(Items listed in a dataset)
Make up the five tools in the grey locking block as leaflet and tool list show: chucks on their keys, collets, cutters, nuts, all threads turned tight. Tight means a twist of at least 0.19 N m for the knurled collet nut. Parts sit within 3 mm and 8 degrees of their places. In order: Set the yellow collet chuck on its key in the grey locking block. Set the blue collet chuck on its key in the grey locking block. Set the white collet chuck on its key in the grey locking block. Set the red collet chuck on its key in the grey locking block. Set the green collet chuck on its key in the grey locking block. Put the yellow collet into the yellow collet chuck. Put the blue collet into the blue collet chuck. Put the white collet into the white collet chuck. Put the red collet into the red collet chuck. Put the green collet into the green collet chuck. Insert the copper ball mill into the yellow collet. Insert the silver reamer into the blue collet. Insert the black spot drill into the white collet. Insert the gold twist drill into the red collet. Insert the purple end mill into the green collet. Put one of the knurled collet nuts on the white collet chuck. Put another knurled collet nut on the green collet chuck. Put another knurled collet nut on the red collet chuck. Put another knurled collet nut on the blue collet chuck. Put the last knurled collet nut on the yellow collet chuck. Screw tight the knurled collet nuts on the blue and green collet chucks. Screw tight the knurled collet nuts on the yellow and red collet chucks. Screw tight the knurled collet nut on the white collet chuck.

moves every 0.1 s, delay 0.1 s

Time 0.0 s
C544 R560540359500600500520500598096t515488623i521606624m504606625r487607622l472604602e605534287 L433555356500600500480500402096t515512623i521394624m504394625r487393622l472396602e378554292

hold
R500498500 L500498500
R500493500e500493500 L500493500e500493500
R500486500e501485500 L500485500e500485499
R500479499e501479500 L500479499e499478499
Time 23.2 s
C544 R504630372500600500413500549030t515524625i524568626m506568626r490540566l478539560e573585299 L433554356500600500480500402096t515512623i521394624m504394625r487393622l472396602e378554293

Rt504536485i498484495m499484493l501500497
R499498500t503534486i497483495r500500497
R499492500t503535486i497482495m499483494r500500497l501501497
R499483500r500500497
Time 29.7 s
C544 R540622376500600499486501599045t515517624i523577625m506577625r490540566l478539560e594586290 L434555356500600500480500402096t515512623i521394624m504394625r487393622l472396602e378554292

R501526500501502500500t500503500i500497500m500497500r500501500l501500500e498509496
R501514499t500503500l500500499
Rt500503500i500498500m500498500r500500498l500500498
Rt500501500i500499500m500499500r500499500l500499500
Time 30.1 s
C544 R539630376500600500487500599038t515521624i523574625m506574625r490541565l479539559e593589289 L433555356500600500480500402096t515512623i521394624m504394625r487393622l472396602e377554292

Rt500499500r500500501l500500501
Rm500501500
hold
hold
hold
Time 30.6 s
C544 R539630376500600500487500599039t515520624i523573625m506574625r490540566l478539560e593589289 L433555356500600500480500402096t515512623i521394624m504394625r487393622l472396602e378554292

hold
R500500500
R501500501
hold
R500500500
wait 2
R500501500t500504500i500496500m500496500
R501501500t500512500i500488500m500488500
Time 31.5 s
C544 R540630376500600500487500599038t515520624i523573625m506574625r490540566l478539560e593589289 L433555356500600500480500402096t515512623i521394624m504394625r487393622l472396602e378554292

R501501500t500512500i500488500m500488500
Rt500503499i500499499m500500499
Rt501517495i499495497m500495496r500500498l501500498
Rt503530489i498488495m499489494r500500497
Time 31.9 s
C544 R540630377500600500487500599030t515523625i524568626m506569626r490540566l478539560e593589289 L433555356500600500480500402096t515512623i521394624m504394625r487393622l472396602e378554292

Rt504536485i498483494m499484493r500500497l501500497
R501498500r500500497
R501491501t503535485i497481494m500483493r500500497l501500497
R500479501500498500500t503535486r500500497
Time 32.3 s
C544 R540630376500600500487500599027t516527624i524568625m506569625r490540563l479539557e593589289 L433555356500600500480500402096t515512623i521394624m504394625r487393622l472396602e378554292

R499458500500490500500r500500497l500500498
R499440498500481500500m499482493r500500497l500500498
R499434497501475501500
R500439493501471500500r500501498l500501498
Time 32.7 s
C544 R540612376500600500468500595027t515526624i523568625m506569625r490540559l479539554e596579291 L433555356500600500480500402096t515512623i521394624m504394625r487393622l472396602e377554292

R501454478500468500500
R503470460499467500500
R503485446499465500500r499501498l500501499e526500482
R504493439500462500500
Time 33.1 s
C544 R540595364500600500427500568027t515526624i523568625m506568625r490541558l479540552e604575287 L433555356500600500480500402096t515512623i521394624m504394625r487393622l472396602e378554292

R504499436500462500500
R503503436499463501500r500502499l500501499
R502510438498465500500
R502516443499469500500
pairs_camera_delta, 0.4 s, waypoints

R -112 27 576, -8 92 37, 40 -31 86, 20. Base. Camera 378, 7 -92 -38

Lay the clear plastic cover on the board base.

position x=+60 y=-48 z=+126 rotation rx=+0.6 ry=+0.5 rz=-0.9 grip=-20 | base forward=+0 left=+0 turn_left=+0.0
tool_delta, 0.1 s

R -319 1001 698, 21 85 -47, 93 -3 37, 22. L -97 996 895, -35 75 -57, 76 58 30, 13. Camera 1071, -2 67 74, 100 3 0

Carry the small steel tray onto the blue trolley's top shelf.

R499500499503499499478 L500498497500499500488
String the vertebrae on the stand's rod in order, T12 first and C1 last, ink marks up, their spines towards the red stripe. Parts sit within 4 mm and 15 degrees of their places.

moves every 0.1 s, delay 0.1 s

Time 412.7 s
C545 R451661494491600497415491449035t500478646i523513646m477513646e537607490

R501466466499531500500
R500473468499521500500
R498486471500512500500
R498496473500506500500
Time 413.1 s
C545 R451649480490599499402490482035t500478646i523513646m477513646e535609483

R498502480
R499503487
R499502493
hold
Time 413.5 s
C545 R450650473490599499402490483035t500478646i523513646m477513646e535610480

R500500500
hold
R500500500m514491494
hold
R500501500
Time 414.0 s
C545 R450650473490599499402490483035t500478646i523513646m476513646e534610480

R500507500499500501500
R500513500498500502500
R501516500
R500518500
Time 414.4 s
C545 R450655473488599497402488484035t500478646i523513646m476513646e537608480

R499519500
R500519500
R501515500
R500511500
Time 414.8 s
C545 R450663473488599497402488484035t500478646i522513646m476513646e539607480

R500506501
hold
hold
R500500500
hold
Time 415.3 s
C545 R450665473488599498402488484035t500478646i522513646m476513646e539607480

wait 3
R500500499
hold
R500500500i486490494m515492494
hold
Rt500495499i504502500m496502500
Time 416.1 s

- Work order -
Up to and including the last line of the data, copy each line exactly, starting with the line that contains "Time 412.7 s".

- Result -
Time 412.7 s
C545 R451661494491600497415491449035t500478646i523513646m477513646e537607490

R501466466499531500500
R500473468499521500500
R498486471500512500500
R498496473500506500500
Time 413.1 s
C545 R451649480490599499402490482035t500478646i523513646m477513646e535609483

R498502480
R499503487
R499502493
hold
Time 413.5 s
C545 R450650473490599499402490483035t500478646i523513646m477513646e535610480

R500500500
hold
R500500500m514491494
hold
R500501500
Time 414.0 s
C545 R450650473490599499402490483035t500478646i523513646m476513646e534610480

R500507500499500501500
R500513500498500502500
R501516500
R500518500
Time 414.4 s
C545 R450655473488599497402488484035t500478646i523513646m476513646e537608480

R499519500
R500519500
R501515500
R500511500
Time 414.8 s
C545 R450663473488599497402488484035t500478646i522513646m476513646e539607480

R500506501
hold
hold
R500500500
hold
Time 415.3 s
C545 R450665473488599498402488484035t500478646i522513646m476513646e539607480

wait 3
R500500499
hold
R500500500i486490494m515492494
hold
Rt500495499i504502500m496502500
Time 416.1 s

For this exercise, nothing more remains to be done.